Logo que a história começou a ser contada, muitos leitores se reconheceram no que liam e tiveram vontade de esbofetear o autor. Outros não tinham coragem de admitir que, fascinados, iam cedo às bancas de jornal para comprar a Última Hora. Na biografia O anjo pornográfico, Ruy Castro revela uma cena que o próprio Nelson presenciou. Olhando pela janela do ônibus, ele notou um militar fardado, o peito cheio de medalhas, lendo o seu texto, dentro de um carro preto da Presidência da República. Ninguém menos que o marechal Henrique Duffles Teixeira Lott, futuro candidato da coligação PSD-PTB à sucessão de Juscelino Kubitschek. Lott era considerado pelos seus aliados “um monstro de honradez” — e era justamente a monstruosidade que se esconde nos falsos aparatos da honra que Nelson denunciava.

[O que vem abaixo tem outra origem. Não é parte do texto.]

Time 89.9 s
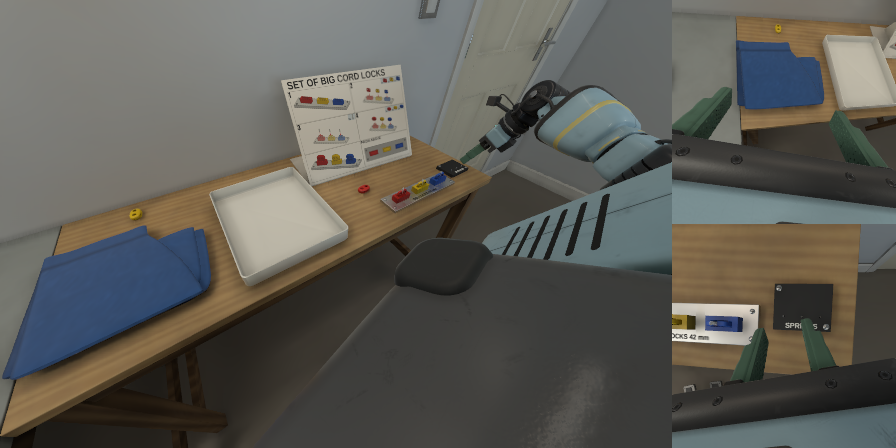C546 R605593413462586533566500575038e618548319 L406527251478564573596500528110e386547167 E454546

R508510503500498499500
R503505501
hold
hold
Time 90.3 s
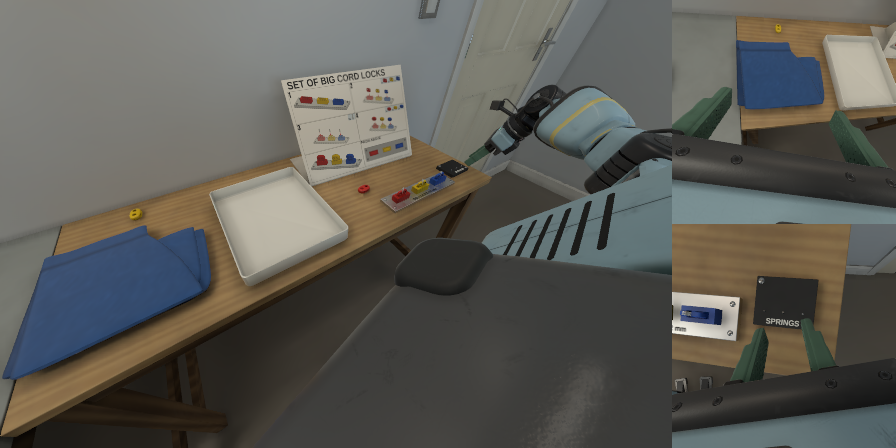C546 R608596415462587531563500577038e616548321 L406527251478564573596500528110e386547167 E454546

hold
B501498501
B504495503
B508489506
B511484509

Com o subtítulo Engraçadinha, seus amores e seus pecados, a obra se divide em duas partes. A primeira se passa em Vitória, por volta de 1940. Em alguns aspectos, lembra as obras de Suzana Flag, com os personagens sufocados por uma moral de ferro — mas apenas na aparência. Engraçadinha catalisa a paixão de todos que a circundam: Zózimo, o noivo banana; Silvio, o primo, de casamento marcado com a lésbica Letícia, que topa um ménage à trois; o tio Nonô e até o padre Fidélis. Este não se contém diante da menina de dezoito anos: “Sentiu no olhar da pequena, no sorriso e até na maneira de sentar-se, de separar os joelhos — sentiu o instinto da prostituta. Tinha uma boca de mulher que sabe beijar, que sabe molhar o beijo. Parecia amoral como uma planta ou um bichinho de avenca”.

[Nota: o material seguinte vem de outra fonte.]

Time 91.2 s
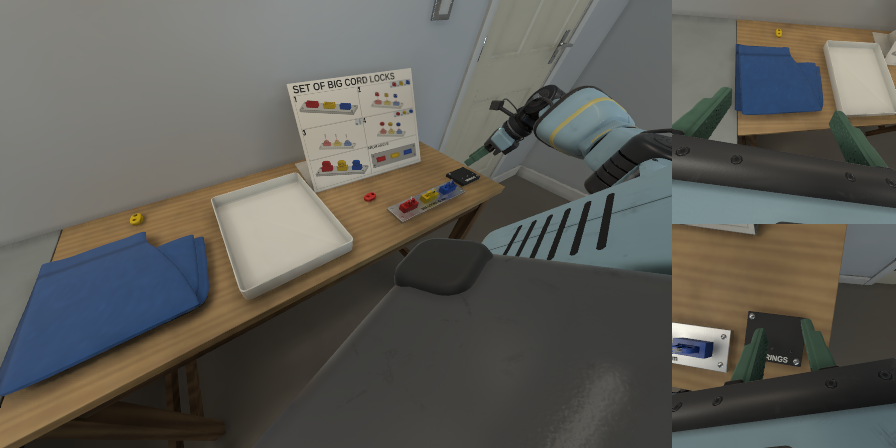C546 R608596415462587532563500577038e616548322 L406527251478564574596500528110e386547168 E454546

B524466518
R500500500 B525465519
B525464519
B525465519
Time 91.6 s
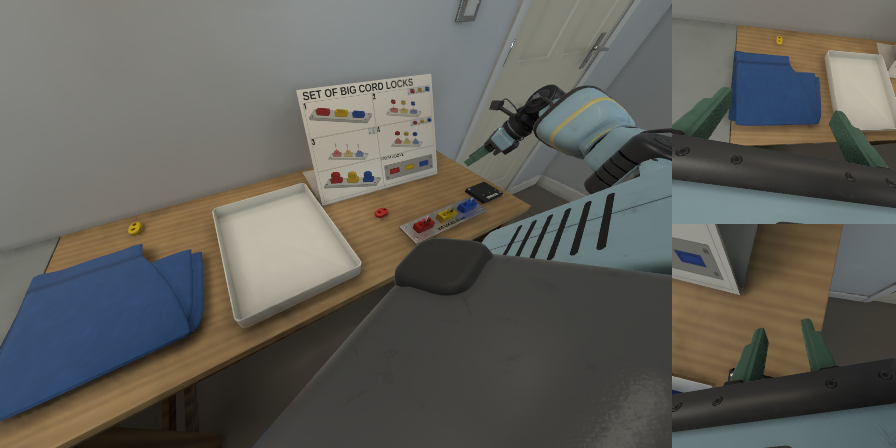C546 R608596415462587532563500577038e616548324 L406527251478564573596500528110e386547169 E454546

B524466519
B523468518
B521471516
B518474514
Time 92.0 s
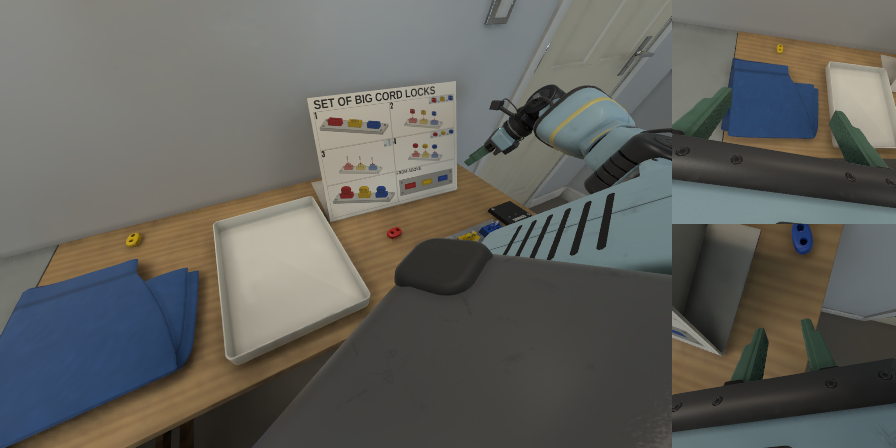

Doutor Arnaldo, pai de Engraçadinha, é o personagem mais complexo. Lembra um Getúlio Vargas provinciano: como o ditador do Estado Novo, acaba se matando para livrar a família, que para ele se confunde com a nação, do mar de lama em que a jogara. Debaixo do travesseiro do morto, é encontrado um exemplar de A nossa vida sexual, de Fritz Kahn, manual de educação sexual em grande moda na época. Com o achado, o impoluto homem público se converte, na imaginação do povo, em “um sátiro”.
Antes da débâcle, diziam dele os puxa-sacos que poderia chegar à Presidência, capitalizando sua “reserva moral”. Era o homem público que mais cumprimentava no Espírito Santo. Por extenso Arnaldo Pereira de Almeida, advogado, orador e deputado.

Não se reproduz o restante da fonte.